Indeed, Williams—who has long practiced with male hitting partners, the same way many women’s college basketball teams scrimmage against men—pretty much agrees with McEnroe’s assessment. As noted by the Washington Post, she told David Letterman four years ago that “men’s tennis and women’s tennis are completely, almost, two separate sports. If I were to play Andy Murray, I would lose 6-0, 6-0 in five to six minutes, maybe 10 minutes.
“No, it’s true. It’s a completely different sport. The men are a lot faster and they serve harder, they hit harder, it’s just a different game. I love to play women’s tennis. I only want to play girls, because I don’t want to be embarrassed.”
This is where McEnroe is being a bit blinkered, and in a way that’s all too common in sports discourse across both time and gender. It’s not enough to acknowledge and appreciate an athlete’s accomplishments and greatness relative to their competition, even though that’s the whole point of playing the games. Nope. For reasons that probably have to do with the deep-seated fan desire for ¿quien es mas macho? dick-measuring certainty—and let’s be honest, it’s basically men who are play-acting arias on cable television and calling into sports talk radio about this—we have to decide and declare who the best is, period.
And that’s a limited way of thinking about things. Sort of boring, too. Send LeBron James back in time, like the Terminator, and he’d likely lay waste to the 1950s-60s NBA; does that mean Bill Russell sucked or should be bumped down a few notches on the Great Imaginary Ziggurat of Hoops Awesomeness? Do we really need a Ziggurat in the first place? Serena Williams can’t compete with Andy Murray. No fucking shit. Have you watched her play against other women? She’s awesome. Arguably more dominant against them than any male player has been against his peers. Which is where the more fair—and more fun—argument lies, anyway.

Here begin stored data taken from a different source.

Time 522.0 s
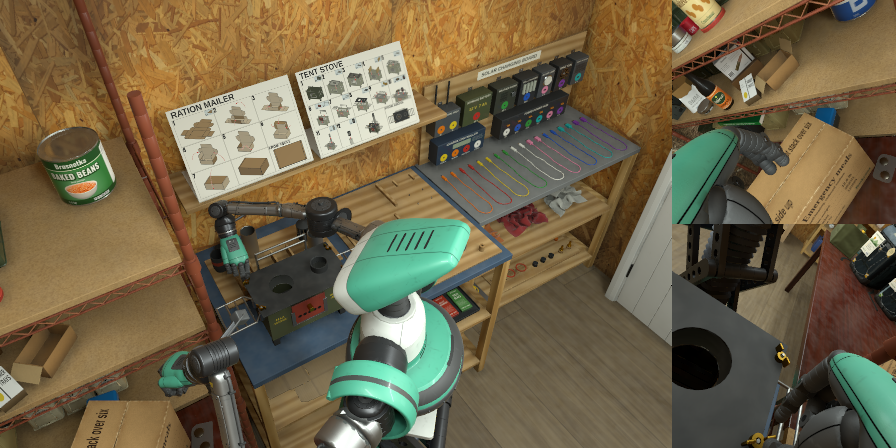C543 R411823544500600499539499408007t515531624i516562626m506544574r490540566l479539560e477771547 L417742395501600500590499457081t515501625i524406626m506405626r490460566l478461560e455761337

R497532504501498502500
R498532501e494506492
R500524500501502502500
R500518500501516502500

Look, it pains me a little to give credit to boxing, a sport that transforms brain damage into extra zeros in Don King’s bank account, but this is one area the fight game gets exactly right. Boxing fans don’t ask if Sugar Ray Leonard could knock out Mike Tyson; they compare fighters to their legitimate comparables, apples to apples, and are smart enough to embrace the concept of pound-for-pound greatness. No absolutes or periods necessary.
The rest of us should do the same. The alternative? It’s Jesse Owens racing horses. A self-proclaimed ninja getting pummeled in the second UFC. Floyd Mayweather and Conor McGregor teaming up to separate a whole bunch of suckers and their money. It’s McEnroe presumably trying to give a compliment, yet managing to be both condescending, petty, and frankly, pretty tired.

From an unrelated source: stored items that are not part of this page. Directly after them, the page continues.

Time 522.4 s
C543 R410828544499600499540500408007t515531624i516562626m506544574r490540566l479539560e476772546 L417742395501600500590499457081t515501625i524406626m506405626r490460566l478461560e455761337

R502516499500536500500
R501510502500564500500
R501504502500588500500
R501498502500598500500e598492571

Oh, and back when Donald Trump was mostly notable as a business impresario who managed to lose money owning a casino, it was also enough to prompt the future president to offer McEnroe and the Williams sisters $1 million for a winner-take-all match. Which ought to tell you everything you need to know about this debate.
Update: Serena has responded with a sizzling forehand winner down the line.